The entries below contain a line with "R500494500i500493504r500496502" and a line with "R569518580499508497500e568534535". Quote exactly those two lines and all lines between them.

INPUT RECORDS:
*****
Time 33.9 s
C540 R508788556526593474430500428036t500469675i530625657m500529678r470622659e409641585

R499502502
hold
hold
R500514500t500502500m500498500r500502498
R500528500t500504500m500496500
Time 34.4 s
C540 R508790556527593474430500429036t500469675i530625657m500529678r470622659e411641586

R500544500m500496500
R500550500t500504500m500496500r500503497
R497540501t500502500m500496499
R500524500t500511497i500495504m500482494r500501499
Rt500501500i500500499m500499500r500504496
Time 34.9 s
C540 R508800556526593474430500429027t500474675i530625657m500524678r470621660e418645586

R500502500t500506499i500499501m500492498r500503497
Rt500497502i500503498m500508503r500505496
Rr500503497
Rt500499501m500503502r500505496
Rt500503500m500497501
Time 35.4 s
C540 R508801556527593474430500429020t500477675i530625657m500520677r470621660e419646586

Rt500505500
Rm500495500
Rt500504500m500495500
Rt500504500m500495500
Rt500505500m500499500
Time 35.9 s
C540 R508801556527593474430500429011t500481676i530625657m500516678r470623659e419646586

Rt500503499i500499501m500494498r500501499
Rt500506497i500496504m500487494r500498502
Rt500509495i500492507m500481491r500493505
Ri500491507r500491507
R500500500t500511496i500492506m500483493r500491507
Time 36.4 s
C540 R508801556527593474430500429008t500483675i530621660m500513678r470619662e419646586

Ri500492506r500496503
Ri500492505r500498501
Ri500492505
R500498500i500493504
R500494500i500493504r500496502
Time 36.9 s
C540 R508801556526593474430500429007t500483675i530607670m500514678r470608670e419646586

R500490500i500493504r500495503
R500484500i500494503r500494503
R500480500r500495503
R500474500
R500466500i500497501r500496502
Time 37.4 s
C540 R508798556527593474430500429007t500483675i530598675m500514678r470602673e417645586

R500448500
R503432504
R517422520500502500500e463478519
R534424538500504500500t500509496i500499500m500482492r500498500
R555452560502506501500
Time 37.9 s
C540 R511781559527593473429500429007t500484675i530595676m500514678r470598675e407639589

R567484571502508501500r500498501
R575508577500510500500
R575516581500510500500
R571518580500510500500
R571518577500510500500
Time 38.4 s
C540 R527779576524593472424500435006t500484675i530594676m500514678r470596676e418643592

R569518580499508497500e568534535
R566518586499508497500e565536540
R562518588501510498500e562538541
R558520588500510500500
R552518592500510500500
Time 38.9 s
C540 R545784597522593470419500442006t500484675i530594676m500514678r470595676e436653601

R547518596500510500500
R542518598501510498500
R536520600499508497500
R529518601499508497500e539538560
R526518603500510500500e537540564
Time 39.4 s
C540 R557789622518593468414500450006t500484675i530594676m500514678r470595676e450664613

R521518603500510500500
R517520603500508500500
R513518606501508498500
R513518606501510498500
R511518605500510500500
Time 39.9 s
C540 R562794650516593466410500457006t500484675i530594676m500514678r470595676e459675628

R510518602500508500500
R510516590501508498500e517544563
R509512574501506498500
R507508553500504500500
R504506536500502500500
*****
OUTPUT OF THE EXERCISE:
R500494500i500493504r500496502
Time 36.9 s
C540 R508801556526593474430500429007t500483675i530607670m500514678r470608670e419646586

R500490500i500493504r500495503
R500484500i500494503r500494503
R500480500r500495503
R500474500
R500466500i500497501r500496502
Time 37.4 s
C540 R508798556527593474430500429007t500483675i530598675m500514678r470602673e417645586

R500448500
R503432504
R517422520500502500500e463478519
R534424538500504500500t500509496i500499500m500482492r500498500
R555452560502506501500
Time 37.9 s
C540 R511781559527593473429500429007t500484675i530595676m500514678r470598675e407639589

R567484571502508501500r500498501
R575508577500510500500
R575516581500510500500
R571518580500510500500
R571518577500510500500
Time 38.4 s
C540 R527779576524593472424500435006t500484675i530594676m500514678r470596676e418643592

R569518580499508497500e568534535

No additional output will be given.